Cultural Notice: Black History Month

Kyla Kamugu '21, Contributing Writer

It is that time of year when love is in the air and the whole month has been dedicated to love and the history of black people. Happy Black History Month! It is a way for society to say that we have this time and this time only to celebrate who we are and all we have been through–with their permission, of course, and with a sugar coating.

It is honestly sickening to see the kind of stagnance our society is perpetuating when it comes to equality. Black people are still dying and there is still police brutality. Hence,there is no reason to celebrate.

Society fights for the equality of women, but when it comes to giving the same kind of protection every normal human being is supposed to be afforded, why are there still 64,000 black women missing? The fight for LGBTQ+ rights is a beautiful movement, buy can anyone answer why out of the 22 transgender people who were killed last year, 18 of them were black trans women?

Should black people keep living in this constant cycle of saying the same thing as time moves on and squeeze everything into one month?
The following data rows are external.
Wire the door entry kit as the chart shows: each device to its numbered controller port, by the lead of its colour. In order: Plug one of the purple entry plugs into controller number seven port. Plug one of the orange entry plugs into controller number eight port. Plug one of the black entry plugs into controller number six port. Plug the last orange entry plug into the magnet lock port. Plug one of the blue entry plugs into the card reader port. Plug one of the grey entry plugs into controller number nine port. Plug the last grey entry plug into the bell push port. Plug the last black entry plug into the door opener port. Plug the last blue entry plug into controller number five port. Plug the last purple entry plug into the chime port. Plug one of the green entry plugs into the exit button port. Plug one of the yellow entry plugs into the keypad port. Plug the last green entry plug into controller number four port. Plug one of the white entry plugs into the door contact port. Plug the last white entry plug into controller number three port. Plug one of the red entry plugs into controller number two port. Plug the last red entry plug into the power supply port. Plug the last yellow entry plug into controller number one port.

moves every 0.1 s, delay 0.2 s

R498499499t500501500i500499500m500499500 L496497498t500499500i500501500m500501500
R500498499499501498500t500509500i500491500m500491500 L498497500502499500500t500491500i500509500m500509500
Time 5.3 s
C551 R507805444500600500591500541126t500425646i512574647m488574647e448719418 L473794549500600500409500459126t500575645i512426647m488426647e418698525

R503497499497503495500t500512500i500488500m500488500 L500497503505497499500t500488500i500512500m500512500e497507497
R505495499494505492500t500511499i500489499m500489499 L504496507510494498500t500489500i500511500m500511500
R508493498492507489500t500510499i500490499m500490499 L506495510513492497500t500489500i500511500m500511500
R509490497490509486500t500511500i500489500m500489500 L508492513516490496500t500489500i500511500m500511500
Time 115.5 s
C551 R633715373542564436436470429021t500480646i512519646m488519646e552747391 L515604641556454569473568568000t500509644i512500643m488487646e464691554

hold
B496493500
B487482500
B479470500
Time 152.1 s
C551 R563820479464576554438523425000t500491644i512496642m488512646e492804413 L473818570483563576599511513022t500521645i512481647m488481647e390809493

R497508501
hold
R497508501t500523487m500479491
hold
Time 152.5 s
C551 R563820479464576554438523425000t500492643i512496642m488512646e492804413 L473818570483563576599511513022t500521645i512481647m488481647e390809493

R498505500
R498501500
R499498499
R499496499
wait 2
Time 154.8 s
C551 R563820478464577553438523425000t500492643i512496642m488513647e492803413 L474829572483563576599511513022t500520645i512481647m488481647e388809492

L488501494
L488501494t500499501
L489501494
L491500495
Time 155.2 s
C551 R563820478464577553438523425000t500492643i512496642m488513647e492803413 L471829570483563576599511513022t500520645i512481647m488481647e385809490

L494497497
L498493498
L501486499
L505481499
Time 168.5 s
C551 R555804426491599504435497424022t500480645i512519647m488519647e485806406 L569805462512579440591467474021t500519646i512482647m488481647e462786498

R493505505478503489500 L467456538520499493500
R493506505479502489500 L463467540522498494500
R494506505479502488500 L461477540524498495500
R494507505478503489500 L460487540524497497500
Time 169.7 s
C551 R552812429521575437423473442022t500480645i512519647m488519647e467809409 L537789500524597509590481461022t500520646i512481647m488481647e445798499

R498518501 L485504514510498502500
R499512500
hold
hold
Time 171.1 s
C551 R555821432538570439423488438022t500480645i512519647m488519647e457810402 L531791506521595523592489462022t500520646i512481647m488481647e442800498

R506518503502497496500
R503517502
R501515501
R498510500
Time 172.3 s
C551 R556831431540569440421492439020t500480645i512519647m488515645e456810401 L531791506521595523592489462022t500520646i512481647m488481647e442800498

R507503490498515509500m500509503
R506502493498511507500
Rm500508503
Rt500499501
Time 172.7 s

All the way from the motherland in slave ships, including those who were stolen then thrown off board, to those shot by police officers blinded by color–is there room for all those names that society refuses to mention in one month? Is there room for all the sisters and brothers out there whose names have just become chants that grow meaningless over time–as society has silenced their families and made their cases turn cold?

Champions of freedom like Malcom X, Harriet Tubman, Rosa Parks and Martin Lurther King did not sacrifice their lives so that we can take four weeks to celebrate. The perception that most people have of the change in society is just a facade that society has to make their unfair treatment of black people look fair and make the majority groups look like victims.

I believe that Black History can’t be celebrated in only one month, its too rich for that.